Netflix Closes Acquisition Of Egyptian Theatre; Joins Forces With American Cinematheque


Netflix officially closed their deal to acquire the Egyptian Theatre on Hollywood Boulevard and will team with the venue’s nonprofit American Cinematheque. Deadline first broke the news last August of the streamer’s interest in the Sid Grauman built venue.

The American Cinematheque organization, established in 1984 will remain a non-profit, with the organization’s curation team intact, and along with Netflix will continue to expand the cinema’s movie and event programming. Netflix will invest in the theatre’s renovation and will use the revitalized space for special events, screenings and premieres during the week.
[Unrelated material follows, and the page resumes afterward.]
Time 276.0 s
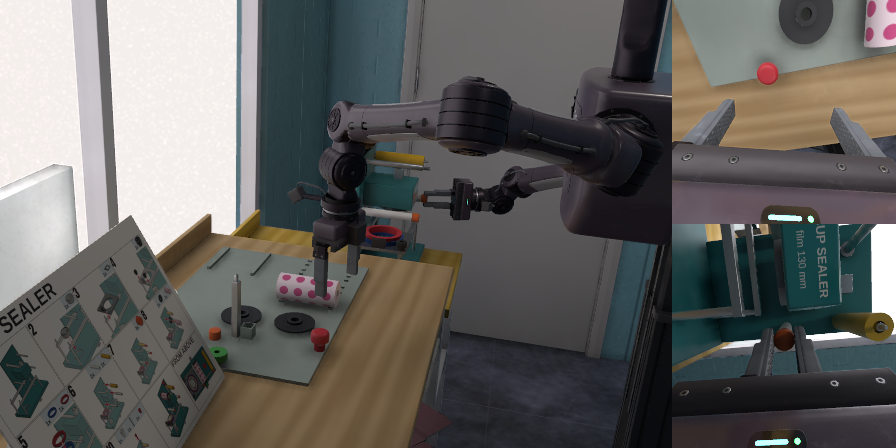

The Cinematheque will continue to program and operate a second historic theater, the Aero in Santa Monica.

“The Egyptian Theatre is an incredible part of Hollywood history and has been treasured by the Los Angeles film community for nearly a century,” said Scott Stuber, head of Netflix Films.  “We’re honored to partner with the American Cinematheque to preserve the theater’s storied legacy and continue providing remarkable film experiences for audiences. We look forward to expanding programming at the theater in ways that will benefit both cinema lovers and the community.”
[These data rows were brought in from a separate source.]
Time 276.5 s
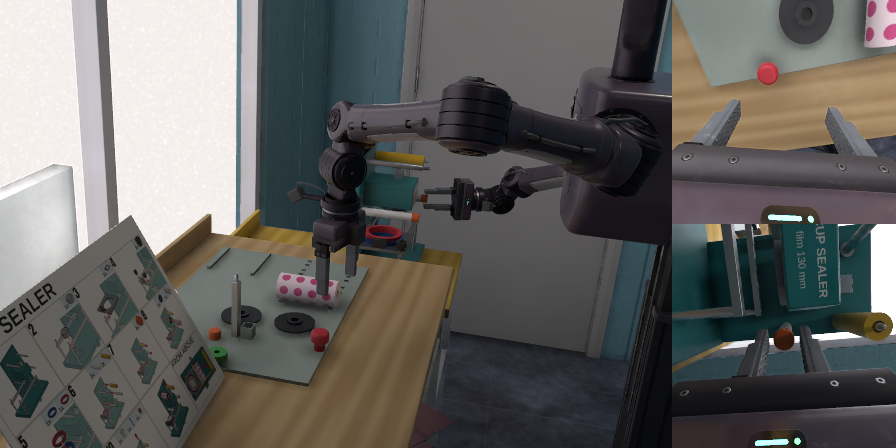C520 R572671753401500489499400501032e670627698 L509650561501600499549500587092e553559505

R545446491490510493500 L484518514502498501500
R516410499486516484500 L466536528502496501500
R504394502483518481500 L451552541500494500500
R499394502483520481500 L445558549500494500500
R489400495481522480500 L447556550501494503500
“The American Cinematheque was honored to bring the Egyptian back to life in 1998, and together with Netflix we are thrilled to continue this stewardship by restoring it once again for a new generation of film fans to experience movies on the big screen,” said Chairman of the American Cinematheque, Rick Nicita.  “The Egyptian Theatre remains our Hollywood home and we are grateful to both the City of Los Angeles and the Attorney General of the State of California as we accept this incredible opportunity that will greatly benefit the American Cinematheque.”

“Love for film is inseparable from L.A.’s history and identity,” said Mayor Eric Garcetti. “We are working toward the day when audiences can return to theaters –– and this extraordinary partnership will preserve an important piece of our cultural heritage that can be shared for years to come.”

“The Netflix and American Cinematheque partnership at the Egyptian Theater is a win-win for film, historic preservation, and the arts,” said Councilmember Mitch O’Farrell, Los Angeles City Council 13th District.  “The collaboration ensures the cultural destination remains in the Heart of Hollywood for decades to come.”

The Egyptian Theatre was built in 1922 during the silent film era. The Egyptian was the site of the first Hollywood movie premiere, of Robin Hood, starring Douglas Fairbanks.  Other notable Silent-era premieres held at the Egyptian include: Cecil B. DeMille’s The Ten Commandments (1923), Charlie Chaplin’s The Gold Rush (1925) and Don Juan (1926) starring John Barrymore and Mary Astor. In 2016, with the financial support of the Hollywood Foreign Press Association, Turner Classic Movies and The Film Foundation, the projection booth at the Egyptian Theatre was retrofitted to begin screening 35mm nitrate movies and currently one of only four theaters in the United States capable of showing this rare, ultra fragile and flammable film stock.